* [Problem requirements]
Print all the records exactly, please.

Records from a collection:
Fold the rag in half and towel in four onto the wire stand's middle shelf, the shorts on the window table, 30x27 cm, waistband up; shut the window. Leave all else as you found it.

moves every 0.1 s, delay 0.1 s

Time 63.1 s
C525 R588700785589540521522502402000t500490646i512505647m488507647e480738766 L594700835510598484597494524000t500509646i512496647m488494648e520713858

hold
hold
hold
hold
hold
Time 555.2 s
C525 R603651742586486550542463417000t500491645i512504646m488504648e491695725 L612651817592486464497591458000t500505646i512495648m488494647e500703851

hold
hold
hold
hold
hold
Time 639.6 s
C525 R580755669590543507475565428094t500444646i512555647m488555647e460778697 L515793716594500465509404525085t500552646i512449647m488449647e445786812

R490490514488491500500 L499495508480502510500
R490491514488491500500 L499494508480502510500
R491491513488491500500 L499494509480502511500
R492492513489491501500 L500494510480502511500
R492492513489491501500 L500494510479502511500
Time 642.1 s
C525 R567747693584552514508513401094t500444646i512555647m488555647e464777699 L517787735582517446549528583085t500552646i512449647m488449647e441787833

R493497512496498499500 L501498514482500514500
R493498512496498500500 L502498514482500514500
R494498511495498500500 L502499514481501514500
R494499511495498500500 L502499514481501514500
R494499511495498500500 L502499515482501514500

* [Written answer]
Fold the rag in half and towel in four onto the wire stand's middle shelf, the shorts on the window table, 30x27 cm, waistband up; shut the window. Leave all else as you found it.

moves every 0.1 s, delay 0.1 s

Time 63.1 s
C525 R588700785589540521522502402000t500490646i512505647m488507647e480738766 L594700835510598484597494524000t500509646i512496647m488494648e520713858

hold
hold
hold
hold
hold
Time 555.2 s
C525 R603651742586486550542463417000t500491645i512504646m488504648e491695725 L612651817592486464497591458000t500505646i512495648m488494647e500703851

hold
hold
hold
hold
hold
Time 639.6 s
C525 R580755669590543507475565428094t500444646i512555647m488555647e460778697 L515793716594500465509404525085t500552646i512449647m488449647e445786812

R490490514488491500500 L499495508480502510500
R490491514488491500500 L499494508480502510500
R491491513488491500500 L499494509480502511500
R492492513489491501500 L500494510480502511500
R492492513489491501500 L500494510479502511500
Time 642.1 s
C525 R567747693584552514508513401094t500444646i512555647m488555647e464777699 L517787735582517446549528583085t500552646i512449647m488449647e441787833

R493497512496498499500 L501498514482500514500
R493498512496498500500 L502498514482500514500
R494498511495498500500 L502499514481501514500
R494499511495498500500 L502499514481501514500
R494499511495498500500 L502499515482501514500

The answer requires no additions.